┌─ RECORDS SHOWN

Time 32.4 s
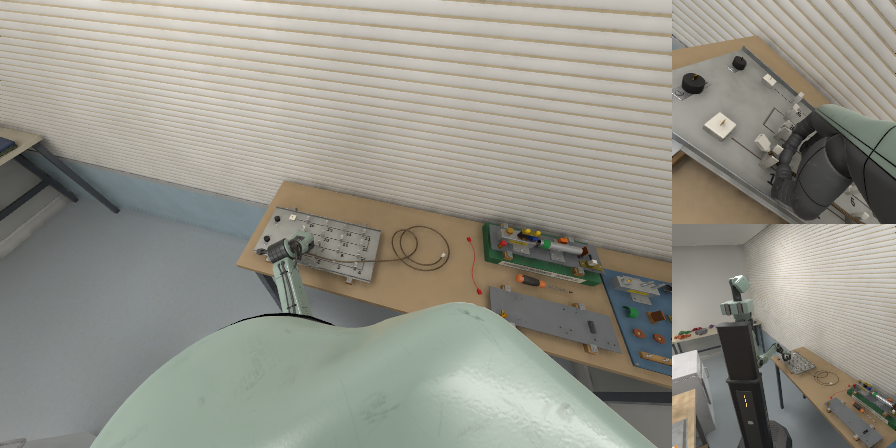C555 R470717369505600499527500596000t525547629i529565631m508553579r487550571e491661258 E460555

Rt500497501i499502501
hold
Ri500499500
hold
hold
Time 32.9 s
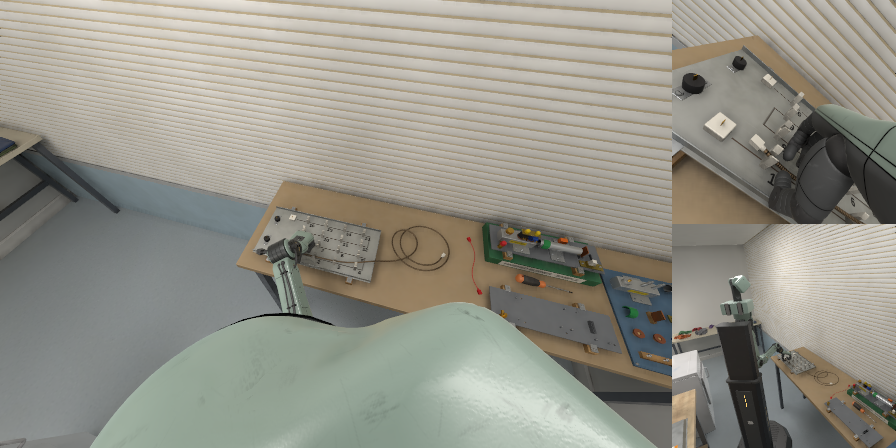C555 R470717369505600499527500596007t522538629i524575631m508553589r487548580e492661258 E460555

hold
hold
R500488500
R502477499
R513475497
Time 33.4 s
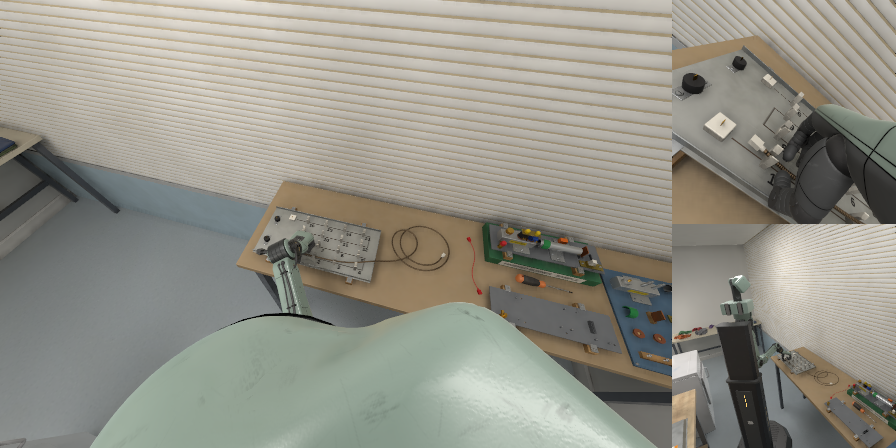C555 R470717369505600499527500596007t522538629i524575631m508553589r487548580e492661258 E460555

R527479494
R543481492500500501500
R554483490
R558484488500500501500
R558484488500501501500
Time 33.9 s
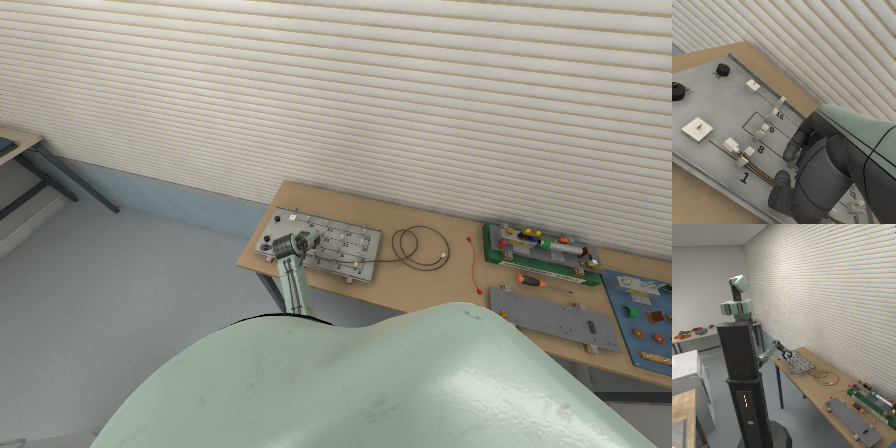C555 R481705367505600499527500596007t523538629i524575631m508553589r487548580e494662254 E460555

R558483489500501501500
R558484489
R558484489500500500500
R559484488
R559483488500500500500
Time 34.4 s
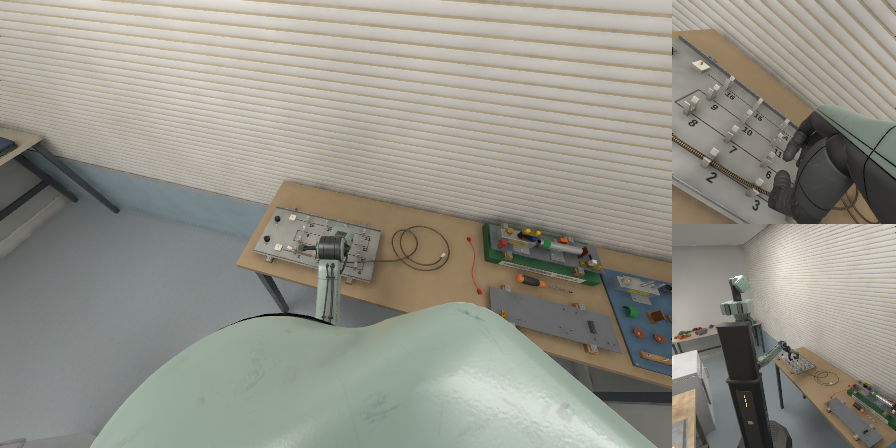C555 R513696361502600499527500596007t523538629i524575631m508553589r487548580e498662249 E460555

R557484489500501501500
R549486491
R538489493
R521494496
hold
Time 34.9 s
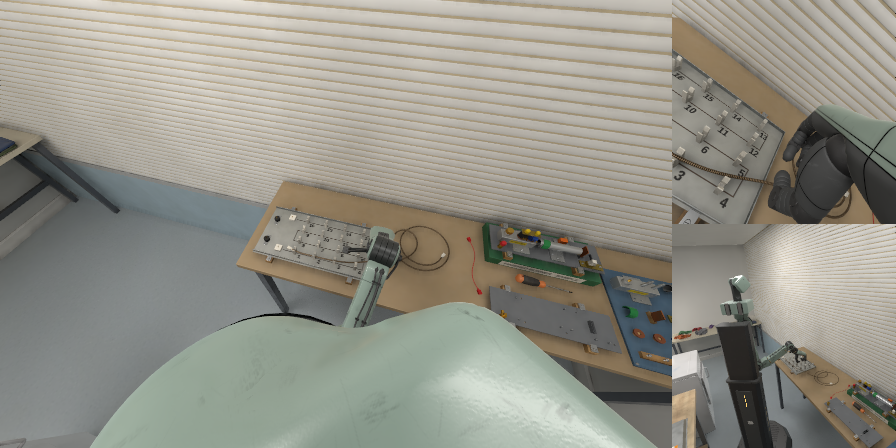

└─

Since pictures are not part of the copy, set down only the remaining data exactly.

Time 32.4 s
C555 R470717369505600499527500596000t525547629i529565631m508553579r487550571e491661258 E460555

Rt500497501i499502501
hold
Ri500499500
hold
hold
Time 32.9 s
C555 R470717369505600499527500596007t522538629i524575631m508553589r487548580e492661258 E460555

hold
hold
R500488500
R502477499
R513475497
Time 33.4 s
C555 R470717369505600499527500596007t522538629i524575631m508553589r487548580e492661258 E460555

R527479494
R543481492500500501500
R554483490
R558484488500500501500
R558484488500501501500
Time 33.9 s
C555 R481705367505600499527500596007t523538629i524575631m508553589r487548580e494662254 E460555

R558483489500501501500
R558484489
R558484489500500500500
R559484488
R559483488500500500500
Time 34.4 s
C555 R513696361502600499527500596007t523538629i524575631m508553589r487548580e498662249 E460555

R557484489500501501500
R549486491
R538489493
R521494496
hold
Time 34.9 s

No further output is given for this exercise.